杜悯回过神,看见望舟,他拍拍自己身边的位置,“坐过来,有些日子没见你了,也没说给我写封信,你真是没良心。”
望舟哑口无言。
“这一个月过得快活吧?”杜悯怨气深重。
望舟不答,他拿起筷子挟几块儿鸡肉放进他三叔碗里。
杜悯啧啧几声,他摊开手跟望舟的手搁一起对比,“贼老天,我哪儿还像个文人?武夫的手都没有我的手糙。”
郭县令不安地动了动,他陡然意识到他不该在这儿的。
“三叔辛苦了。”望舟又给他挟一个鸭腿,“吃吧,多吃点,我看你都瘦了。”
“的确是瘦了。”杜悯叹一声。
孟青招呼郭县令:“郭大人,你也吃,不要客气。”
郭县令点头。
“郭县令今年年岁多少?看着年岁不大。”孟青问,“你为官几载了?”
“三十有六了,为官八载。”郭县令回答。
孟青算了算,二十八岁授官,铨选期间至少等了三年,最晚二十五岁就进士及第了。
“郭大人也是年轻有为之辈。”孟青佩服。
郭县令露出笑,他谦虚道:“不足杜长史多矣。”
“不要跟他比,比他运道好的人没几个。”孟青看杜悯一眼,接着说:“你一心跟着他干,你俩心往一处使,把温县治理好了,你必定能升官。对了,三弟,我们此趟过来,孙县令还安排了四个衙役护送。”
杜悯目光一动,他思索着问:“河清县的水渠修好了吗?”
“修好了,已经引水入渠了,挖好的河道也已投入使用,黄河水直接引到田间地头,今年河清县的收成受干旱影响不大。”孟青回答,“我听说河清县的百姓,不论男女老少,都在帮忙挖河道,就是为了让水尽快流到自家的地头。”

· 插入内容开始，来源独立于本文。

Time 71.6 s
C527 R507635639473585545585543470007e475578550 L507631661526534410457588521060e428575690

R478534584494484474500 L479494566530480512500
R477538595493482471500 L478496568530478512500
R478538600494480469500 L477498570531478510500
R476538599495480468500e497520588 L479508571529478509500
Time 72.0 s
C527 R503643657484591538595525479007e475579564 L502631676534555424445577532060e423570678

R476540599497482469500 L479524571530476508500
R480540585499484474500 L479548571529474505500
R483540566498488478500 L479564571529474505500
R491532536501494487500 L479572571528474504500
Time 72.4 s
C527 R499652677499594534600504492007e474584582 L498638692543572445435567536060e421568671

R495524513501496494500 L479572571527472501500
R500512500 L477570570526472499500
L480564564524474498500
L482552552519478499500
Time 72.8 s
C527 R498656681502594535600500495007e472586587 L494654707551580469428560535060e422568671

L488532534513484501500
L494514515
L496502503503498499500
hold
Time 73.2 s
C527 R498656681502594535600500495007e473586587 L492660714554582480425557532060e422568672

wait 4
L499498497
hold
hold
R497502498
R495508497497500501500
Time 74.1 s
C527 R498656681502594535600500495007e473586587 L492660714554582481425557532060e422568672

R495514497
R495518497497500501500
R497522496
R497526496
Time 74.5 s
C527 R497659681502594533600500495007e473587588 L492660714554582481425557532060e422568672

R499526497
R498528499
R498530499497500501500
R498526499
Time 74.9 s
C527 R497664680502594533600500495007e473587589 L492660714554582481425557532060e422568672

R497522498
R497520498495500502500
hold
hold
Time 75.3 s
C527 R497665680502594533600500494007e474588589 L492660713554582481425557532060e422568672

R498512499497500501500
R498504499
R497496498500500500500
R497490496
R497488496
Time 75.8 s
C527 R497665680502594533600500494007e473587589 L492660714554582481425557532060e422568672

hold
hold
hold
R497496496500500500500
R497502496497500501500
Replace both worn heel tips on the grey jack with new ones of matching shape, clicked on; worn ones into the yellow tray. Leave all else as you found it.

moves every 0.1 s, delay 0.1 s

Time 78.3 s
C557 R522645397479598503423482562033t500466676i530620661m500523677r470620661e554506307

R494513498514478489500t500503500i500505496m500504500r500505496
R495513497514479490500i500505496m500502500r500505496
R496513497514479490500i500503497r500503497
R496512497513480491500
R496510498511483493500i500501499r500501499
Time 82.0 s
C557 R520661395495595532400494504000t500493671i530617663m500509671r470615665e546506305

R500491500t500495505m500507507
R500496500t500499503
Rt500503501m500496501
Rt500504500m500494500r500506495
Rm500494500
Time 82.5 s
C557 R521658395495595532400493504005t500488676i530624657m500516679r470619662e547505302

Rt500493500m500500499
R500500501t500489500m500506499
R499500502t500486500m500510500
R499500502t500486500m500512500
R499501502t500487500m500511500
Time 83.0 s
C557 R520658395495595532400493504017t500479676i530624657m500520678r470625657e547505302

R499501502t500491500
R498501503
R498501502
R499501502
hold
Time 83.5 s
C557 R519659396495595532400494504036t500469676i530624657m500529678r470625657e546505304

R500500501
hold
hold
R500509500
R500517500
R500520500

杜悯深吸一口气,他半真半假地说:“真是羡慕,我挖好的地基拱手让给孙县令了,他建好房子,不费吹灰之力就能升迁。他借这个工程,五年内估计能从县丞升为司马。”
“这位孙大人……曾是长史的手下?”郭县令打探。
“是,孙大人在河清县当了七年的县丞,你们杜大人任县令两年就升迁了,离开前举荐他接任河清县县令。”孟青回答,“所以我说你跟着杜长史好好干,沾点他的运道,下一个升为司马的人保不准是你。”
郭县令听明白了,他笑出声,“劳郡君费心了,下官一直很配合长史大人的行动。”
“那我恭贺杜长史得一能将。”孟青举杯。
杜悯双手端茶,他殷勤地举杯相庆。
孟青抿口茶,又跟郭县令说:“杜长史出身农家,是不怕吃苦的性子,万事要亲力亲为,跟着他做事的人享不了福。但也有一个好处,他不贪图下属的功劳,你做了多少事立下多少功都是你自己的,有个这样的上官,你就埋头苦干吧。”
“是。”郭县令点头,他端起茶盏,说:“郡君,下官以茶代酒敬您一个。今日来得突然,没有准备,您要是不急着走,明日下官置办宴席给您接风,还请您赏脸。”
孟青摆手,“接风就不必了,我人虽未来过温县,但早已涉足了温县的风俗民情,温县的义塾是我负责打理,孟家纸坊是我娘家的生意,温县于我是第二个家,日后还会常来。如今温县民生艰难,我不好大摆排场宴饮。这样吧,等温县灾情得以改善,我为二位摆庆功宴。”
“下官提前谢过了。”郭县令起身,“郡君,下官再敬您一个。”
孟青举杯,“请坐,不要多礼。”
杜悯端起茶盏一口饮尽杯中的茶水,他高兴得合不拢嘴,久违的如鱼得水的感觉终于又回来了,有他二嫂在侧,他有了胜券在握的信心。